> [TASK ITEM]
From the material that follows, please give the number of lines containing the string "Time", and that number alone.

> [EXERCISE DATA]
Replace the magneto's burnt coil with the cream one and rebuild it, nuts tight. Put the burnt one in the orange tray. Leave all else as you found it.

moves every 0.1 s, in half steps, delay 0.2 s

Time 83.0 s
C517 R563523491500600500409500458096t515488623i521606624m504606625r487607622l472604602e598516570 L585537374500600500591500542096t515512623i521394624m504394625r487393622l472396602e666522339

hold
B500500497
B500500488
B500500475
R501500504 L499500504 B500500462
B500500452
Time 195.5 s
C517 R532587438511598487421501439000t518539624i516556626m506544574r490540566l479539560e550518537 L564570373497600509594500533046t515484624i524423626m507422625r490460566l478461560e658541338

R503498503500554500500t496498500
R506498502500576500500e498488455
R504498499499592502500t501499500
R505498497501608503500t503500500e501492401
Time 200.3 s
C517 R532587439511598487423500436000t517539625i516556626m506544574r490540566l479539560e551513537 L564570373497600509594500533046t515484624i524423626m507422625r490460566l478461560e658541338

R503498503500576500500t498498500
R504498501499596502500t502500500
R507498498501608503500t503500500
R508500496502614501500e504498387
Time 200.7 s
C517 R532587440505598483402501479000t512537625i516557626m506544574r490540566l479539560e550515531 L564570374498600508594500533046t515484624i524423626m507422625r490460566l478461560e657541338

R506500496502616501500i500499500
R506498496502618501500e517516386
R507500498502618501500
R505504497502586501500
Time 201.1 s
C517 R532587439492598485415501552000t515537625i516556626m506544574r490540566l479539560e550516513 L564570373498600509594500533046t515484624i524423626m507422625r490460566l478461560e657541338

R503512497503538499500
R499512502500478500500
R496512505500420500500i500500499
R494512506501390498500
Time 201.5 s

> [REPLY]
6